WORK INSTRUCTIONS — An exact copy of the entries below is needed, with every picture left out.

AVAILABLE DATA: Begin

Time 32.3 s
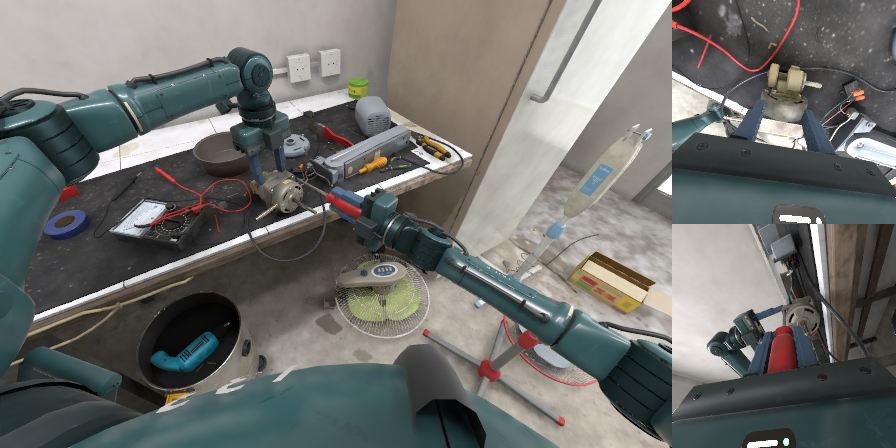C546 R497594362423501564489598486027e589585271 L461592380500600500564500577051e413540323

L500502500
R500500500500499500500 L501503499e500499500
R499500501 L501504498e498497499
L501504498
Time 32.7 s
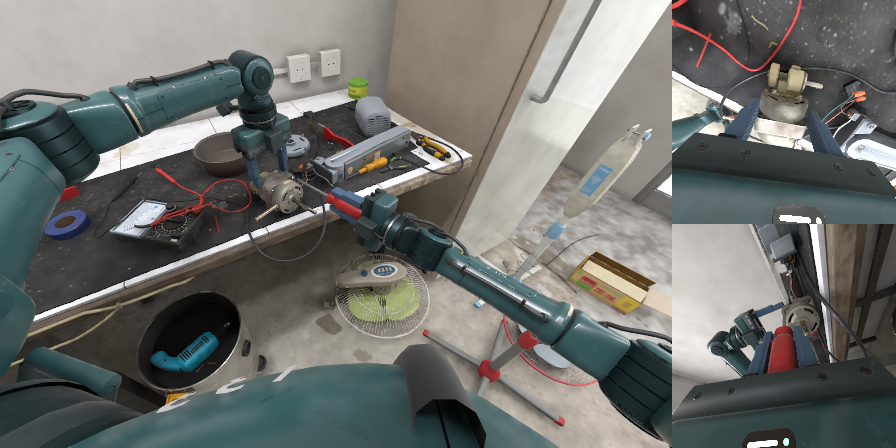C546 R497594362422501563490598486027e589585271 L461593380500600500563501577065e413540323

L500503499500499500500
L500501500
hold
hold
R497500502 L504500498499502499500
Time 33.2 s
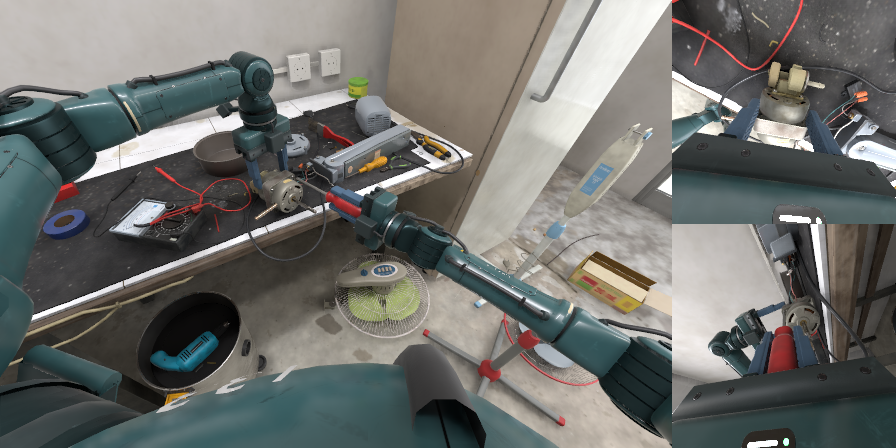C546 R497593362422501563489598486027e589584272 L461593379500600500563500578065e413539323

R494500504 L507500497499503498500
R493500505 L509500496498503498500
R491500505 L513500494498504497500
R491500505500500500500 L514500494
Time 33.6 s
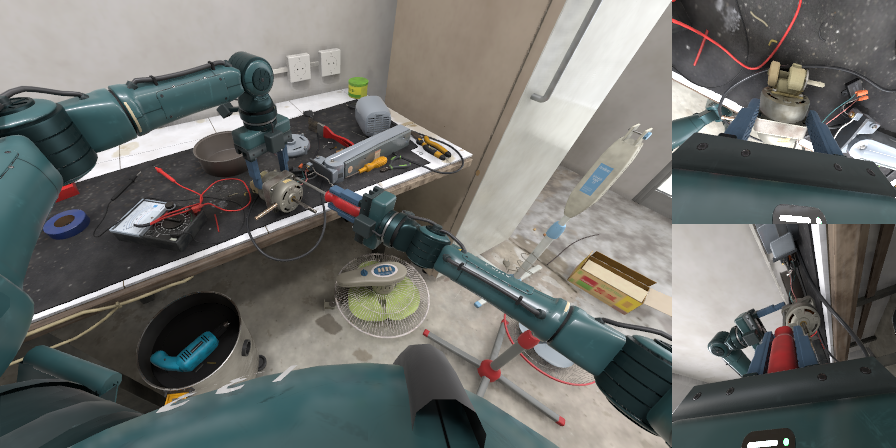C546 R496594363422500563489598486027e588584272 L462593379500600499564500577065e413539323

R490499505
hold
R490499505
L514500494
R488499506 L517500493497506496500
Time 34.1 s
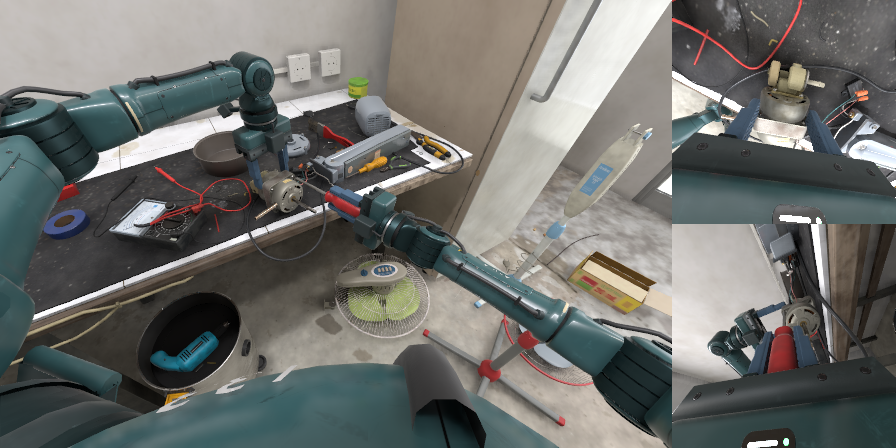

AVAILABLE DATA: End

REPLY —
Time 32.3 s
C546 R497594362423501564489598486027e589585271 L461592380500600500564500577051e413540323

L500502500
R500500500500499500500 L501503499e500499500
R499500501 L501504498e498497499
L501504498
Time 32.7 s
C546 R497594362422501563490598486027e589585271 L461593380500600500563501577065e413540323

L500503499500499500500
L500501500
hold
hold
R497500502 L504500498499502499500
Time 33.2 s
C546 R497593362422501563489598486027e589584272 L461593379500600500563500578065e413539323

R494500504 L507500497499503498500
R493500505 L509500496498503498500
R491500505 L513500494498504497500
R491500505500500500500 L514500494
Time 33.6 s
C546 R496594363422500563489598486027e588584272 L462593379500600499564500577065e413539323

R490499505
hold
R490499505
L514500494
R488499506 L517500493497506496500
Time 34.1 s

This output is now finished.